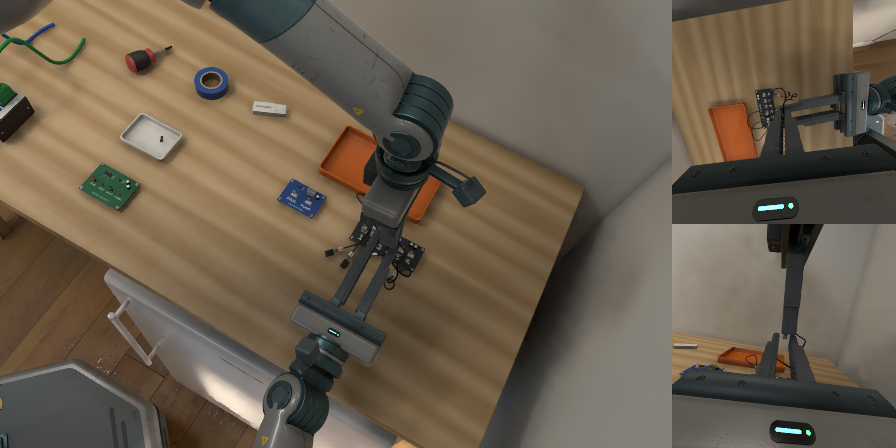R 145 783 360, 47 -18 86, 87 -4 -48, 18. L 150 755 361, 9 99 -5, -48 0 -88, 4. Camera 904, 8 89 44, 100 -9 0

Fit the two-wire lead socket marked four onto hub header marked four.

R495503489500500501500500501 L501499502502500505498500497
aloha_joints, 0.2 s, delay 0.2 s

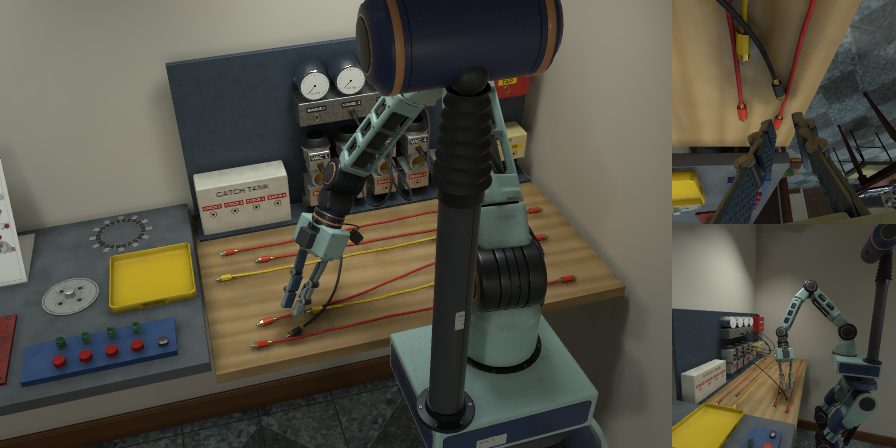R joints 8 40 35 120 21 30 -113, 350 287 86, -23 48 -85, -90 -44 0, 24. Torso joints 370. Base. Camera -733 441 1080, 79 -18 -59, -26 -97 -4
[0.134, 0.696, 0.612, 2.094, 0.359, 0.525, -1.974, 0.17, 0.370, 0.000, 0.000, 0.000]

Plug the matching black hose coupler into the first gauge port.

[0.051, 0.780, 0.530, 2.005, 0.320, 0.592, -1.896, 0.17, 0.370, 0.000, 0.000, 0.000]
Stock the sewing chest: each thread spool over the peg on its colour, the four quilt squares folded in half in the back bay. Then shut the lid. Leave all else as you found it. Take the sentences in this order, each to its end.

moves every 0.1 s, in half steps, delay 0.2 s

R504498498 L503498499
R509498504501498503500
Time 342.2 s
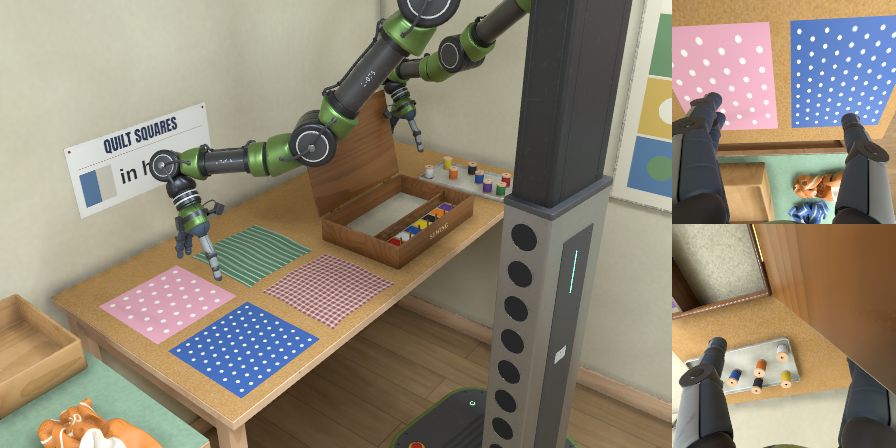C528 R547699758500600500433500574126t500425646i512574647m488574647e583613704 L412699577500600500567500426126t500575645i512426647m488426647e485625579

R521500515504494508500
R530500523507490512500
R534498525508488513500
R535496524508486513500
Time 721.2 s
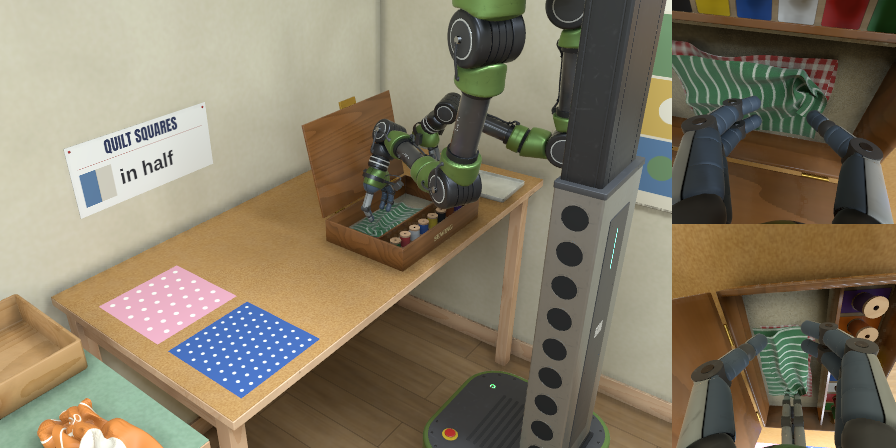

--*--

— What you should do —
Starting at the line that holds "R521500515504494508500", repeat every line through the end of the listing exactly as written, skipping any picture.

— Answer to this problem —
R521500515504494508500
R530500523507490512500
R534498525508488513500
R535496524508486513500
Time 721.2 s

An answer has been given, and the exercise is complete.